The Certificate of Incorporation provides that our board of directors is divided into three classes of directors. As a result, approximately one-third of our board of directors is elected each year. The Bylaws provide that at any meeting of stockholders for the election of directors at which a quorum is present, the election will be determined by a plurality of the votes cast by the stockholders entitled to vote in the election. The classified board provisions could discourage a third party from initiating a proxy contest, making a tender offer or otherwise attempting to gain control of our company.

Removal of Directors

The Certificate of Incorporation provides that our stockholders may only remove directors for cause and only by affirmative vote of the holders of at least seventy-five percent (75%) of the outstanding shares of common stock.
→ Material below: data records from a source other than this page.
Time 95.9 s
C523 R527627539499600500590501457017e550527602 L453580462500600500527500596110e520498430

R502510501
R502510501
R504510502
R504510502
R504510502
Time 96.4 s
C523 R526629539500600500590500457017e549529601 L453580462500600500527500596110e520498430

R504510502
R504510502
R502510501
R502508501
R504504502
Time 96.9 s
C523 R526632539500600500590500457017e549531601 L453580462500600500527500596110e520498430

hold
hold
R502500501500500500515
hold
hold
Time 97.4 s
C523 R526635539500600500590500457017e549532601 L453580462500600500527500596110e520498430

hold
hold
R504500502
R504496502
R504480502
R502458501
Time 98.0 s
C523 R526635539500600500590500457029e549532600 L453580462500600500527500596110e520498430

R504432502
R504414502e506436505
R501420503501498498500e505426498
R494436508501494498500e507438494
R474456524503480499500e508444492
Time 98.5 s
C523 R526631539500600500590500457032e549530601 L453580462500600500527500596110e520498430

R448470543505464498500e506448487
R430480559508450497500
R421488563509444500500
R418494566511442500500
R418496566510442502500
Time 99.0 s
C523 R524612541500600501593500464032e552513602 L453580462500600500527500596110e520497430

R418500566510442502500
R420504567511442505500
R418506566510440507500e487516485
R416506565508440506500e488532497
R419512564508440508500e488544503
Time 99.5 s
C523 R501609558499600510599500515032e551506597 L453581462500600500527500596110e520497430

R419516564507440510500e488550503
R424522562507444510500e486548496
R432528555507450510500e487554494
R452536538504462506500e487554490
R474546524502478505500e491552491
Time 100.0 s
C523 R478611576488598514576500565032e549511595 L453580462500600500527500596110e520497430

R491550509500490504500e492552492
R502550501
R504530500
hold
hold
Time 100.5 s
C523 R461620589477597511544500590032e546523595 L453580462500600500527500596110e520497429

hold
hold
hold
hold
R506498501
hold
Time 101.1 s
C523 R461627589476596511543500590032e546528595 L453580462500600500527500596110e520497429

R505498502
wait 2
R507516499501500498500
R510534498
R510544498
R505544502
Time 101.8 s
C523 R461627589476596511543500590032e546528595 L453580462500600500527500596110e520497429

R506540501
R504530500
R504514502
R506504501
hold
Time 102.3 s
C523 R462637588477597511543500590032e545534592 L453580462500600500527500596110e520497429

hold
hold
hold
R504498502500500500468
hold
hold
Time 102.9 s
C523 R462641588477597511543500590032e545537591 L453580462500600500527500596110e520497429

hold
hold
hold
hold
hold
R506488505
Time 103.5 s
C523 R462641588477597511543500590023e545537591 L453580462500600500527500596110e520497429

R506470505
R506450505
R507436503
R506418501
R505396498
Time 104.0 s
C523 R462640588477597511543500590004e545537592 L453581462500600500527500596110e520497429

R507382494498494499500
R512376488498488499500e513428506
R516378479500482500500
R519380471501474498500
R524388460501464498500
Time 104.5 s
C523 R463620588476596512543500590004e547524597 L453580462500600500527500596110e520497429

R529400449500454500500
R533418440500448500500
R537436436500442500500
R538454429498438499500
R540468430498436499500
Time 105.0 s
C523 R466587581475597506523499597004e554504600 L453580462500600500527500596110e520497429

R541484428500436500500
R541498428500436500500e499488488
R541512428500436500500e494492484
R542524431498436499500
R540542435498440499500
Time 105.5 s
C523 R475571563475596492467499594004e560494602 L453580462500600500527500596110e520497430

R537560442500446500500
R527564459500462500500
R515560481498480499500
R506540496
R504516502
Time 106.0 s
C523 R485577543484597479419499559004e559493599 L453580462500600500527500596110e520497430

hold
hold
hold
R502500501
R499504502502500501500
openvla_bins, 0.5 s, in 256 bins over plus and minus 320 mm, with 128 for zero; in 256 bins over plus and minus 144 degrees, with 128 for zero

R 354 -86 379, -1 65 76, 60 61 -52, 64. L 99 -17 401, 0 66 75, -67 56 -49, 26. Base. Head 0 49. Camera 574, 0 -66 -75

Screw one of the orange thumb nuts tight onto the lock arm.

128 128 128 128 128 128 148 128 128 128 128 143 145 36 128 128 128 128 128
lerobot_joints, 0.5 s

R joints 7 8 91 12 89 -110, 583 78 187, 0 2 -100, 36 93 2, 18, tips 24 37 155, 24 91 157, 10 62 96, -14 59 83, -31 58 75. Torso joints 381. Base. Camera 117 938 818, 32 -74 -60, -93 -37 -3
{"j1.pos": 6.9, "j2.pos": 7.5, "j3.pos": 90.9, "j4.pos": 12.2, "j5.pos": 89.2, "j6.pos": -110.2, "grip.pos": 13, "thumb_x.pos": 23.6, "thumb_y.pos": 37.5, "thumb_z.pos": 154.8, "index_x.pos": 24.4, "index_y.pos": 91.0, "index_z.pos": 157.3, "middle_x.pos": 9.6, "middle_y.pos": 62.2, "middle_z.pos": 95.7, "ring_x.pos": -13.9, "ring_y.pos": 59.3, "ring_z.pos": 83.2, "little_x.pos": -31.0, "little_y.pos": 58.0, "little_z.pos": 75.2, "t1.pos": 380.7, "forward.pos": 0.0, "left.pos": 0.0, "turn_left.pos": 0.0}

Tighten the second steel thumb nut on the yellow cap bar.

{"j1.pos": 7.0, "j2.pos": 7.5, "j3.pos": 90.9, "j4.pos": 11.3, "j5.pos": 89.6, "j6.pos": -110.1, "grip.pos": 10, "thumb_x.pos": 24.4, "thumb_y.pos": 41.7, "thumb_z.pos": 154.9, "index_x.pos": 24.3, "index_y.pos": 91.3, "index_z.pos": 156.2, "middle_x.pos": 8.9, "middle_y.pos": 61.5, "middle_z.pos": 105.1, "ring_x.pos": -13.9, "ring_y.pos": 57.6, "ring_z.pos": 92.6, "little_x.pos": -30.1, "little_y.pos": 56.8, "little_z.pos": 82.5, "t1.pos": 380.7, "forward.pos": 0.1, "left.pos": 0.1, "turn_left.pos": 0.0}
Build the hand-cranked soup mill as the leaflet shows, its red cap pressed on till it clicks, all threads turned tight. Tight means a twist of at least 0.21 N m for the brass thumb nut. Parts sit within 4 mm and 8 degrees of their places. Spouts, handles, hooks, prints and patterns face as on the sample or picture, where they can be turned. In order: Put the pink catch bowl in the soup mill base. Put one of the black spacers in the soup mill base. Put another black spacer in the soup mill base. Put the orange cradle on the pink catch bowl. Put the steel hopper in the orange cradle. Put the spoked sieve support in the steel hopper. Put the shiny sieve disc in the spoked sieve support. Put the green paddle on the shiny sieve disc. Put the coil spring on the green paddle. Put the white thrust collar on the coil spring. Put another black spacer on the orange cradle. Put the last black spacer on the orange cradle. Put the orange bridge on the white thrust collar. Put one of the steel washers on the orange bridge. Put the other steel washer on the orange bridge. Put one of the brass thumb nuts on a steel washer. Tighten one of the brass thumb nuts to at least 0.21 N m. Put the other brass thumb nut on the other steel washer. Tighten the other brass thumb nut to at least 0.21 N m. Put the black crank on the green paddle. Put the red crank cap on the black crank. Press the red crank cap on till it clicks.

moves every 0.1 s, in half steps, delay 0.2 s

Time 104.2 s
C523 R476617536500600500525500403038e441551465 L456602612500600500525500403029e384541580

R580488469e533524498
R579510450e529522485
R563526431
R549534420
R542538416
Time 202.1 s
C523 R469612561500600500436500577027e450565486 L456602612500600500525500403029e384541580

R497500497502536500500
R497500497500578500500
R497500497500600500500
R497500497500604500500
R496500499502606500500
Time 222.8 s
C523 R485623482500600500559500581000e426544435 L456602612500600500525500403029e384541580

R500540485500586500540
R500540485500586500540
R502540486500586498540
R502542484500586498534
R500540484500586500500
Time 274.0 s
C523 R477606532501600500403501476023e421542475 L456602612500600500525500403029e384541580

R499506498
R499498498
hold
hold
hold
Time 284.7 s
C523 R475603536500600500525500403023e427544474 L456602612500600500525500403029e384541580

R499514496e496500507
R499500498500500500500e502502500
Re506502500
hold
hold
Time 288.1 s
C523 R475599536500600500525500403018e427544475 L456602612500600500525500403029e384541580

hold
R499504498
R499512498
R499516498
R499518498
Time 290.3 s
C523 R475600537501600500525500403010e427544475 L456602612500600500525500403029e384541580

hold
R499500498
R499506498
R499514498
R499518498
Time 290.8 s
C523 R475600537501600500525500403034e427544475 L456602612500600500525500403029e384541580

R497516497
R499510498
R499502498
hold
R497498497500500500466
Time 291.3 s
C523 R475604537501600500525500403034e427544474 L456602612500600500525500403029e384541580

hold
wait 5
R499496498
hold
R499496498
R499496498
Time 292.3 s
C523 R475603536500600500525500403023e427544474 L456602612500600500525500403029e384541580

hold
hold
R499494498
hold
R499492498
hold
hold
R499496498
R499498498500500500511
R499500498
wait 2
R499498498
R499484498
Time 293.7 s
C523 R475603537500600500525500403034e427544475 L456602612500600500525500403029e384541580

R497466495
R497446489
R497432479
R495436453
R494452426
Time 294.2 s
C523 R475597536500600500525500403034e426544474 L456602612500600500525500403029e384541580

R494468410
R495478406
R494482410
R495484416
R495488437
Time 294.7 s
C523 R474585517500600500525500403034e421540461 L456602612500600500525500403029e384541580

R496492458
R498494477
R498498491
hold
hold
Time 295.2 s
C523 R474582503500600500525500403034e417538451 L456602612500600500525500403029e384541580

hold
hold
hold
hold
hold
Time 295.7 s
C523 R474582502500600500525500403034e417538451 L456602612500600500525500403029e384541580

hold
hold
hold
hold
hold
However, whenever a director has been elected by a voting group of stockholders, only the stockholders from that voting group may participate in the vote to remove him or her, and such vacancy may be filled only by the stockholders of that voting group. Upon the request of the party that nominated a director, the parties to the Shareholders Agreement (other than DG Stockholders) have agreed to vote for the removal of such director.

Amendments to Bylaws

The Bylaws may be amended, adopted, altered or repealed by our board of directors or by the affirmative vote of holders of at least seventy-five percent (75%) of the outstanding shares of common stock, voting together as a class, entitled to vote on the matter. During the Specified Period (as defined in the Bylaws), certain provisions of the Bylaws may only be amended by the affirmative vote of at least two-thirds (2/3) of our board of directors.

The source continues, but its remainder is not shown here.